You can use two Map function, Each Map Function Can process one data set if you want to implement different processing. You need to register your map with your job conf. For eg:
public static class FullOuterJoinStdDetMapper extends MapReduceBase implements Mapper <LongWritable ,Text ,Text, Text>
{
private String person_name, book_title,file_tag="person_book#";
private String emit_value = new String();
//emit_value = "";
public void map(LongWritable key, Text values, OutputCollector<Text,Text>output, Reporter reporter)
throws IOException
{
String line = values.toString();
try
{
String[] person_detail = line.split(",");
person_name = person_detail[0].trim();
book_title = person_detail[1].trim();
}
catch (ArrayIndexOutOfBoundsException e)
{
person_name = "student name missing";
}
emit_value = file_tag + person_name;
output.collect(new Text(book_title), new Text(emit_value));
}
}
public static class FullOuterJoinResultDetMapper extends MapReduceBase implements Mapper <LongWritable ,Text ,Text, Text>
{
private String author_name, book_title,file_tag="auth_book#";
private String emit_value = new String();
// emit_value = "";
public void map(LongWritable key, Text values, OutputCollectoroutput, Reporter reporter)
throws IOException
{
String line = values.toString();
try
{
String[] author_detail = line.split(",");
author_name = author_detail[1].trim();
book_title = author_detail[0].trim();
}
catch (ArrayIndexOutOfBoundsException e)
{
author_name = "Not Appeared in Exam";
}
emit_value = file_tag + author_name;
output.collect(new Text(book_title), new Text(emit_value));
}
}
public static void main(String args[])
throws Exception
{
if(args.length !=3)
{
System.out.println("Input outpur file missing");
System.exit(-1);
}
Configuration conf = new Configuration();
String [] argum = new GenericOptionsParser(conf,args).getRemainingArgs();
conf.set("mapred.textoutputformat.separator", ",");
JobConf mrjob = new JobConf();
mrjob.setJobName("Inner_Join");
mrjob.setJarByClass(FullOuterJoin.class);
MultipleInputs.addInputPath(mrjob,new Path(argum[0]),TextInputFormat.class,FullOuterJoinStdDetMapper.class);
MultipleInputs.addInputPath(mrjob,new Path(argum[1]),TextInputFormat.class,FullOuterJoinResultDetMapper.class);
FileOutputFormat.setOutputPath(mrjob,new Path(args[2]));
mrjob.setReducerClass(FullOuterJoinReducer.class);
mrjob.setOutputKeyClass(Text.class);
mrjob.setOutputValueClass(Text.class);
JobClient.runJob(mrjob);
}
Hadoop allows you to use different map input formats for different folders.
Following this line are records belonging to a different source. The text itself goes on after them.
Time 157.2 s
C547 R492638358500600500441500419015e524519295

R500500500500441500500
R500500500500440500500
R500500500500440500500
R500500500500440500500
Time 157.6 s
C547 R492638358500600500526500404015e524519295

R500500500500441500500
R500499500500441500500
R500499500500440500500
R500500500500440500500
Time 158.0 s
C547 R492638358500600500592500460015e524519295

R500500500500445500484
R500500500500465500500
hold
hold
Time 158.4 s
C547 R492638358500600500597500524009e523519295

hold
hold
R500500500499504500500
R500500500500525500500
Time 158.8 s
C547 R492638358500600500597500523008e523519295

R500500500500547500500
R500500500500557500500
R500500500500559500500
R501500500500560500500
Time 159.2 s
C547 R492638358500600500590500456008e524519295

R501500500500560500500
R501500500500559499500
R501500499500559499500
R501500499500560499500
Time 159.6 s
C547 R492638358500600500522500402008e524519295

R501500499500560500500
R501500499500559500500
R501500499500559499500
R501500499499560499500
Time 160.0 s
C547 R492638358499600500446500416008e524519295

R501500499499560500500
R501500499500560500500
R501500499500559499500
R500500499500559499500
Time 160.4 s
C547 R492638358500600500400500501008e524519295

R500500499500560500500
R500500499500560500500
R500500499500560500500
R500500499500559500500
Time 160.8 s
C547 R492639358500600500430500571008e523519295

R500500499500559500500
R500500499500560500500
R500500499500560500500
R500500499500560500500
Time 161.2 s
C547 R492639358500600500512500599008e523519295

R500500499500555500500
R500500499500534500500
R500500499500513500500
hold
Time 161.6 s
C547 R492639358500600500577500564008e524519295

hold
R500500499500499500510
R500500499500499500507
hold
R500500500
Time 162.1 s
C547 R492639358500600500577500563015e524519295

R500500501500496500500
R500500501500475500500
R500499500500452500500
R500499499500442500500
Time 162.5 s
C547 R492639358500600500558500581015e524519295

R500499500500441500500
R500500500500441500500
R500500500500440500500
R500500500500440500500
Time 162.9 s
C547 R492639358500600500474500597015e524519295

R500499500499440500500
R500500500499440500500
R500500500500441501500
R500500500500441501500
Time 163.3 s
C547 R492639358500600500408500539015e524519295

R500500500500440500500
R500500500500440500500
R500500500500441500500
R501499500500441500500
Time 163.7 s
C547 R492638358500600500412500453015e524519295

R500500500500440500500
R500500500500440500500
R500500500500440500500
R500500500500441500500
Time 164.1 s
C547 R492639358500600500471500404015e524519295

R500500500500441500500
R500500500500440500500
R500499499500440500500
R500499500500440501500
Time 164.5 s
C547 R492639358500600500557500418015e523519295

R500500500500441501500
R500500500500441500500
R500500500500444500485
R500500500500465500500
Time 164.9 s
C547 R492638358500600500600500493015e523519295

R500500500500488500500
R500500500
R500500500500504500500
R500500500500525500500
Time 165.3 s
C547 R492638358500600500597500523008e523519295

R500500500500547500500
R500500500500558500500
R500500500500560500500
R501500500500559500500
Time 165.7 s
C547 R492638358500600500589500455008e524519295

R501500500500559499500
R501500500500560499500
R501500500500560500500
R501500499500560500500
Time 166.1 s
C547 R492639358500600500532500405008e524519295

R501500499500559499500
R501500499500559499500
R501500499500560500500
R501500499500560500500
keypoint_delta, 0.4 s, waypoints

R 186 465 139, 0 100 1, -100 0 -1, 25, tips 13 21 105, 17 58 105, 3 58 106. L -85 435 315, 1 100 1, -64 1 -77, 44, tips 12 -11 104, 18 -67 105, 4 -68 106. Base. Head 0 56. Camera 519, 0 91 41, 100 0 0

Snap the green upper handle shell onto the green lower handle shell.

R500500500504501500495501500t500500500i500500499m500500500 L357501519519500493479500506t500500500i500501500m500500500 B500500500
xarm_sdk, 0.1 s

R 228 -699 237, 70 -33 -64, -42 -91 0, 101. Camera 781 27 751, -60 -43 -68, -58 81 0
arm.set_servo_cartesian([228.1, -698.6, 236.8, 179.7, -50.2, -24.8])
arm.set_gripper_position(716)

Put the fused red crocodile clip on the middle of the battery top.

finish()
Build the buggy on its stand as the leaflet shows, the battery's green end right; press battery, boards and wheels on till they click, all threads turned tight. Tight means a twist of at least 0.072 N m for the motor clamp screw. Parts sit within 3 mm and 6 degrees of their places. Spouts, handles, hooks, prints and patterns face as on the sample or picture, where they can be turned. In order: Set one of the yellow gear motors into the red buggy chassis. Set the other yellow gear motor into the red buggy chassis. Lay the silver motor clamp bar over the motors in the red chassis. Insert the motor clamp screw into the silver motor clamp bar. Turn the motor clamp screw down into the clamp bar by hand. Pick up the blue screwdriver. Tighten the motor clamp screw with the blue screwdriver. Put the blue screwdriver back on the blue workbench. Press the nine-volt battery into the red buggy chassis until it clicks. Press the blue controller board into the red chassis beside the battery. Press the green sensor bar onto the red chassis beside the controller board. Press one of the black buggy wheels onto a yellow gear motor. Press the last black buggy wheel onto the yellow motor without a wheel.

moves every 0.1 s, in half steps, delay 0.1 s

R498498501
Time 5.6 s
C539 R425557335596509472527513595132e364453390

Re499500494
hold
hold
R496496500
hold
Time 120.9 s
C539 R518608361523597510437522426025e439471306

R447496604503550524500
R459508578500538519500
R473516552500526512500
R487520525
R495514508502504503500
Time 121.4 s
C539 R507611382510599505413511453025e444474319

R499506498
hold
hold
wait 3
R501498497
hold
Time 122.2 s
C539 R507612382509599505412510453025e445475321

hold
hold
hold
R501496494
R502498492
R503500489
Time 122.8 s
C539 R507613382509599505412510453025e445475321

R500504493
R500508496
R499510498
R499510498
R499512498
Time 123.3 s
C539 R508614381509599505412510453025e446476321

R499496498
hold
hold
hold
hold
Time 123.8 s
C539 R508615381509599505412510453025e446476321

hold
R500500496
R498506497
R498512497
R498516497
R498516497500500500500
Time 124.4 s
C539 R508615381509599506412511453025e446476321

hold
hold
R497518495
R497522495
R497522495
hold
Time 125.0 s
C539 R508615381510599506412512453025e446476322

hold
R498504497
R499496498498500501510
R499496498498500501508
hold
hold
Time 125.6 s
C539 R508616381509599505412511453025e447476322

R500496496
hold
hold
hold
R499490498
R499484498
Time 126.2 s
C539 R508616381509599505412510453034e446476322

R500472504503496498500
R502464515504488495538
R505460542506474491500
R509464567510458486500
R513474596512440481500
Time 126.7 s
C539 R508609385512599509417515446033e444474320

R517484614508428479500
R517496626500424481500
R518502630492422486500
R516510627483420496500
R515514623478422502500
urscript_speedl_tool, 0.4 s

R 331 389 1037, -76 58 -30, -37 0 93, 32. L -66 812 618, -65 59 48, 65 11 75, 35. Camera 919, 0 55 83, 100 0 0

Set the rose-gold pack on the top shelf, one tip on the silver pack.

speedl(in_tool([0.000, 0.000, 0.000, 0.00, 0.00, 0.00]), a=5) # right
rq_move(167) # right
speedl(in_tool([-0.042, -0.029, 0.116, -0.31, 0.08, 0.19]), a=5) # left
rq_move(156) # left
So you can read from several datasources and then cast to specific type in Map function i.e. in one case you got (String,User) in other (String,SongSongRating) and you Map signature is (String,Object).
The second step is selection recommendation algorithm, join those data in some way so aggregator will have least information enough to calculate recommendation.